Banlie望着白羽芊,倒是没话说了。
如今的Banlie早已不复当年风采,神情惨淡地躺在床上,完全就是一个衰弱的中年女人。
瞧了她一会,白羽芊到底不好再挤兑下去,想了想,还是劝了一句:“如果不想死,去戒毒中心吧!”
“这些年,身上的伤病纠缠着我,因为这些伤,我才登上了事业巅峰,也正因为它们,我整夜痛不欲生,只有靠那些药物,我才能忍过去。
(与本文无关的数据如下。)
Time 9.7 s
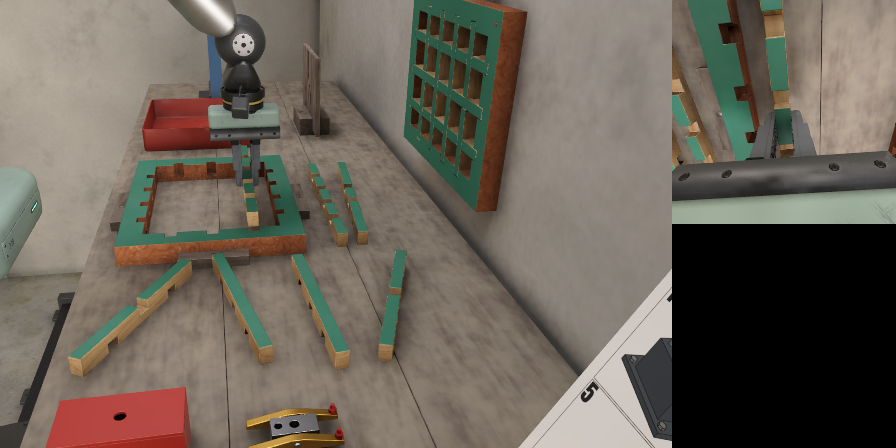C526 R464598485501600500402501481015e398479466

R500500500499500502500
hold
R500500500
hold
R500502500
”Banlie似乎听不进劝。
同样作为芭蕾舞者,白羽芊能够理解Banlie这些话语背后的艰难,要想成功,难免不经受皮肉之苦,在这个行业里,有谁不是伤痕累累。
“我承认,很久之前就开始使用毒品,那时的我是顶尖舞者,人们都在期待我尽善尽美的演出,在观众面前,我的每一个动作都不能有半点差错,所有的压力必须隐藏在背后,不知道道有多少次,为一点点小小的失误,我差点崩溃,没有办法,只能寻找借助药物麻醉自己。”Banlie说着,闭上了双眼。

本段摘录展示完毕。